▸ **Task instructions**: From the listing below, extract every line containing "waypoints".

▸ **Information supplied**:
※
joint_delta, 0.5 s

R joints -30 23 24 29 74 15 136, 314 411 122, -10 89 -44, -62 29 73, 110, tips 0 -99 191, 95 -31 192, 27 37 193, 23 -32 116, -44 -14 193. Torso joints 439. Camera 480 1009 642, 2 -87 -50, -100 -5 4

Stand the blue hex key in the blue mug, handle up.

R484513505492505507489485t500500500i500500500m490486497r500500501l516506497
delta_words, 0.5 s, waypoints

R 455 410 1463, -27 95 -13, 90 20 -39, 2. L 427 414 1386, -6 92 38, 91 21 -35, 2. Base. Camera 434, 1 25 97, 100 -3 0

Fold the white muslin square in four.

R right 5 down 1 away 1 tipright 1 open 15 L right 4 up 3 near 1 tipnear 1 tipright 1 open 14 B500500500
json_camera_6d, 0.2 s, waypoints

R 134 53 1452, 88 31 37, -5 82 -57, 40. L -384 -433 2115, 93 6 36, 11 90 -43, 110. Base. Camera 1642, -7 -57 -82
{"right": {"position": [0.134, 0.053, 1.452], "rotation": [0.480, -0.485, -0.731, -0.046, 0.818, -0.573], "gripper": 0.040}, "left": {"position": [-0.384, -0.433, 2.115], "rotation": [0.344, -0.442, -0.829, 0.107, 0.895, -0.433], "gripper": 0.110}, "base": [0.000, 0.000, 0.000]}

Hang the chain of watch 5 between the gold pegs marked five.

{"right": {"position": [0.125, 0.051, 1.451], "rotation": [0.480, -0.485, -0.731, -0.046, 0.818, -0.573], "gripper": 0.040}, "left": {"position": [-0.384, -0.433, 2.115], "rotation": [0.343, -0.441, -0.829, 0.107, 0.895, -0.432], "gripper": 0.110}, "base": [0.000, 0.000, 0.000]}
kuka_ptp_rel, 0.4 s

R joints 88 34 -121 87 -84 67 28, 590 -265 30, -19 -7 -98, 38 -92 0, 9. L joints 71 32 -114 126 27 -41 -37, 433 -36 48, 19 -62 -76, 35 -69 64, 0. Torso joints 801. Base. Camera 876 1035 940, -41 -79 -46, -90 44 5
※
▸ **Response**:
delta_words, 0.5 s, waypoints
json_camera_6d, 0.2 s, waypoints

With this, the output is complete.